W gazeta.pl przyczynek do tego, jak się z budżetu wydaje pieniądze. Andrzej Kublik relacjonuje rewelacyjne wyniki sprzedaży aut z kratką w pierwszym kwartale br. Po czym liczy: „Według danych firmy Samar średnia cena brutto nowego auta sprzedanego w Polsce w pierwszym kwartale tego roku wyniosła 117,9 tys. zł. Odliczenia VAT od ceny aut z homologacją ciężarową wyniosły więc prawie 470 mln zł. A korzystając z prawa do pełnego odliczenia VAT, przedsiębiorcy wpłacili do kasy fiskusa o 235 mln zł mniej, niż musieliby uiścić od kwietnia, kiedy mogą odliczyć tylko połowę VAT od ceny auta.

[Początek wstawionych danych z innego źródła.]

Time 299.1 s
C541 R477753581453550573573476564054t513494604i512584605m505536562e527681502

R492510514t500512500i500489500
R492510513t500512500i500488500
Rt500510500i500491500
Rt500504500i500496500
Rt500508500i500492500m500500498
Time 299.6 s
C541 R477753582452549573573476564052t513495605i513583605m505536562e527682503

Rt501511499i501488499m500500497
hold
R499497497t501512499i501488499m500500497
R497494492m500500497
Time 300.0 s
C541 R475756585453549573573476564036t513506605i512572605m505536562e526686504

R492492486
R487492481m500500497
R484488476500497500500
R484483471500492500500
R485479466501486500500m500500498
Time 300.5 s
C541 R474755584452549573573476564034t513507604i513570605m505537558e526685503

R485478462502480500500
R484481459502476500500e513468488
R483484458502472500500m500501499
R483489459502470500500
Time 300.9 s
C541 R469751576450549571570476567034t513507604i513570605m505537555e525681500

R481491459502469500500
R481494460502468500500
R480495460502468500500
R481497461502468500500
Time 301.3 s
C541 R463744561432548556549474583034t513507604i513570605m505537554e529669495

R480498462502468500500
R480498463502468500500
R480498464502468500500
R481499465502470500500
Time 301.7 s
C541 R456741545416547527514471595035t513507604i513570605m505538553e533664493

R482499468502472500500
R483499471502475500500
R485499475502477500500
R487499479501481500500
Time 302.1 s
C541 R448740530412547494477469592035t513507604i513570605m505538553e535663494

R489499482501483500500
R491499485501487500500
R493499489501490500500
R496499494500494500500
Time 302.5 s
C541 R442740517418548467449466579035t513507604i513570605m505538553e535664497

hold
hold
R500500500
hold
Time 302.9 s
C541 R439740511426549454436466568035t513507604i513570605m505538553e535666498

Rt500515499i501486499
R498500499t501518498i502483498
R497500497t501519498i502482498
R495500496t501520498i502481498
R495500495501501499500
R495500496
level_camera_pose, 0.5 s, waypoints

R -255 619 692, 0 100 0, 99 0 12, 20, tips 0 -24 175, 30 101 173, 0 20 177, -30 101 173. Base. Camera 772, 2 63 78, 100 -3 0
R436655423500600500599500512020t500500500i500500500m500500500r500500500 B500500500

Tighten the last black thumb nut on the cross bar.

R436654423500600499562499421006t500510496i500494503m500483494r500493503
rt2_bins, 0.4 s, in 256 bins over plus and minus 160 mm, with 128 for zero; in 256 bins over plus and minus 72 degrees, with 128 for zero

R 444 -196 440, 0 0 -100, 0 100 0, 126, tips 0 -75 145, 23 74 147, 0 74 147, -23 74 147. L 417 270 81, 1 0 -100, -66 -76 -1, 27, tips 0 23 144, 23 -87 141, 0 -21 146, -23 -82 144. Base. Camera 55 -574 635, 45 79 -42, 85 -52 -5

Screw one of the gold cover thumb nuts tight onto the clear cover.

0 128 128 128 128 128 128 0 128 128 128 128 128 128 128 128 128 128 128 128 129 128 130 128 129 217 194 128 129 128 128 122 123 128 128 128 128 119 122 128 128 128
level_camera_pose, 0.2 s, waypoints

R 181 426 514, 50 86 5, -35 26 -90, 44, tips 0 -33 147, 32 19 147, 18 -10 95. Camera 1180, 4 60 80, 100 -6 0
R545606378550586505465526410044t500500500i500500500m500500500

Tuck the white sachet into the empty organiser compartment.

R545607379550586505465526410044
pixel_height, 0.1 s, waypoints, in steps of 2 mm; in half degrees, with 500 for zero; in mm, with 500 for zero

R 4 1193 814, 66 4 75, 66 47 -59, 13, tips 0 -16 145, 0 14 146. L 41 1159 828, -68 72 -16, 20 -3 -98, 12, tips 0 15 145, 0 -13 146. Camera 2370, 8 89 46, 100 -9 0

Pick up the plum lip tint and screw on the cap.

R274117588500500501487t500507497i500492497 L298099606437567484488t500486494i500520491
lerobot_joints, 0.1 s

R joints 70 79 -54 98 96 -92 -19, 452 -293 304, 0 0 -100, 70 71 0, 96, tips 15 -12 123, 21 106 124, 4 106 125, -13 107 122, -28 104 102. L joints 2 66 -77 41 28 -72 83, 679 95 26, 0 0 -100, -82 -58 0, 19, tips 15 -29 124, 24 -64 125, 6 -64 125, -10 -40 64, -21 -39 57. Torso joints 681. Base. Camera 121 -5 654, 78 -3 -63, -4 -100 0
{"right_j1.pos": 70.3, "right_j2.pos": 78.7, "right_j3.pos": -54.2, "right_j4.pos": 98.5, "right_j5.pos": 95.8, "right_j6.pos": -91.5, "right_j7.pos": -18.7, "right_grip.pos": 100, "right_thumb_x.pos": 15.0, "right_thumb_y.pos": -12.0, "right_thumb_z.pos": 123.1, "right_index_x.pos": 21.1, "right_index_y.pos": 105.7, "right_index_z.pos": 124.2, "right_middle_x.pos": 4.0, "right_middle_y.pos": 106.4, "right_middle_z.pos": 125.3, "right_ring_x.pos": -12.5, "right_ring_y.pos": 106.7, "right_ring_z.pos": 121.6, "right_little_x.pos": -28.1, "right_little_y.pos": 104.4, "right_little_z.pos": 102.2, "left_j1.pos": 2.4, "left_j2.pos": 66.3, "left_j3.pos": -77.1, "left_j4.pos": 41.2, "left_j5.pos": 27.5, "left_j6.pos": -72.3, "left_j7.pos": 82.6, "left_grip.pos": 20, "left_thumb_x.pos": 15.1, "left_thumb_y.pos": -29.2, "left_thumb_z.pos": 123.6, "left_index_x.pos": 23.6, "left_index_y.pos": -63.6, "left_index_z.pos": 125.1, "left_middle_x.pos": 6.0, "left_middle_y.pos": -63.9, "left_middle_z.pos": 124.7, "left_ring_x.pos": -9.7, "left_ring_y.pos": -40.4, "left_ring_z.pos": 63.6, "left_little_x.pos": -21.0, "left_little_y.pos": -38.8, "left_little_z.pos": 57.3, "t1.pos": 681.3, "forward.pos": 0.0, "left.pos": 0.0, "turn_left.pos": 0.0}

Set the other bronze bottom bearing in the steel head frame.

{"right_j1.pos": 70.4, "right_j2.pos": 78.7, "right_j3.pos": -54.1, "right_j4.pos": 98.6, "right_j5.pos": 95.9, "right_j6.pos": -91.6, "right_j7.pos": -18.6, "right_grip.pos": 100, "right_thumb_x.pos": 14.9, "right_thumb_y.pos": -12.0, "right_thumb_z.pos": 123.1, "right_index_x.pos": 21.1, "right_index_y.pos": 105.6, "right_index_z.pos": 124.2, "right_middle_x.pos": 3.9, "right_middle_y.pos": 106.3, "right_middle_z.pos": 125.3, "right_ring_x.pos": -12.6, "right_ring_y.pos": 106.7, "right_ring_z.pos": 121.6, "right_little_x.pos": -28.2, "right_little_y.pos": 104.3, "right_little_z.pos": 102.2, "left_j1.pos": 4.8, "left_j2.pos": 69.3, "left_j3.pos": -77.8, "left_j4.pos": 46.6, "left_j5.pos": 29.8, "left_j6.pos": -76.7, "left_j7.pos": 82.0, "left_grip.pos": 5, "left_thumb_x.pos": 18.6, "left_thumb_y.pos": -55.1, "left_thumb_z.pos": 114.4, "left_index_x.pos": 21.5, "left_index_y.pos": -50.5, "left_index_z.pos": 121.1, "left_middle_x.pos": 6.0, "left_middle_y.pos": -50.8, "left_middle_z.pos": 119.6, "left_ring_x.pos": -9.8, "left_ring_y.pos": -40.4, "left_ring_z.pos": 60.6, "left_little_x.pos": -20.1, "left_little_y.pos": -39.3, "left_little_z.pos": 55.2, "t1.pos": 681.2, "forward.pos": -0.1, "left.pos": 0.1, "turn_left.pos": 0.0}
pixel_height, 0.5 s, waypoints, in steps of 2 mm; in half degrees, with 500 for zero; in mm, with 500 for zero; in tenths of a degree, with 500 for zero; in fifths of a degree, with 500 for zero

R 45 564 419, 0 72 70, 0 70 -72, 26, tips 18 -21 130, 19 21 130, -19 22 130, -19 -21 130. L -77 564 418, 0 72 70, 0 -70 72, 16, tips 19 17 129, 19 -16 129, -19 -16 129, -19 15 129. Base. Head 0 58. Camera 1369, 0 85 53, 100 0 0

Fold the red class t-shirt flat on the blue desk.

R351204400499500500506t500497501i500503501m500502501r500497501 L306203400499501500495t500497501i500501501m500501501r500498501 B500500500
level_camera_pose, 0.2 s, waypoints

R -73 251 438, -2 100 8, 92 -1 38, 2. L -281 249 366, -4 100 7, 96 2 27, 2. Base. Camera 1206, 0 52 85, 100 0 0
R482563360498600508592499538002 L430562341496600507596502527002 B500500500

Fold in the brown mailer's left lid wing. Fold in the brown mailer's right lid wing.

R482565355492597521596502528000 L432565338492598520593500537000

Innymi słowy, przez poślizg w pracach rządu nad zmianą przepisów budżet stracił więcej, niż trzeba na zapowiedziane podwyżki świadczeń na niepełnosprawne dzieci. W tym roku potrzeba na nie 180 mln zł, jak szacował minister pracy Władysław Kosiniak-Kamysz.
Z okazji do zaoszczędzenia na podatku skorzystali amatorzy luksusowych limuzyn. Rekordowymi obrotami pochwaliło się Porsche, które w pierwszym kwartale sprzedało w Polsce 203 auta, dwa razy więcej niż przed rokiem. A trzy czwarte aut sprzedanych w tym roku przez Porsche miało homologację ciężarowych, więc ich nabywcy odliczyli od ceny po ponad 100 tys. zł VAT. Huk roboty mieli też sprzedawcy aut innych luksusowych marek”.

Na deser rysunek z JPMorgan. Okazuje się, że prospektywny wskaźnik P/E wynosi aktualnie na giełdzie nowojorskiej 15,2, dokładnie tyle samo, ile wynosił na początku krachu w X 2007 roku. Można jednak z wykresu odczytać, że to znacznie mniej niż w 2000 roku.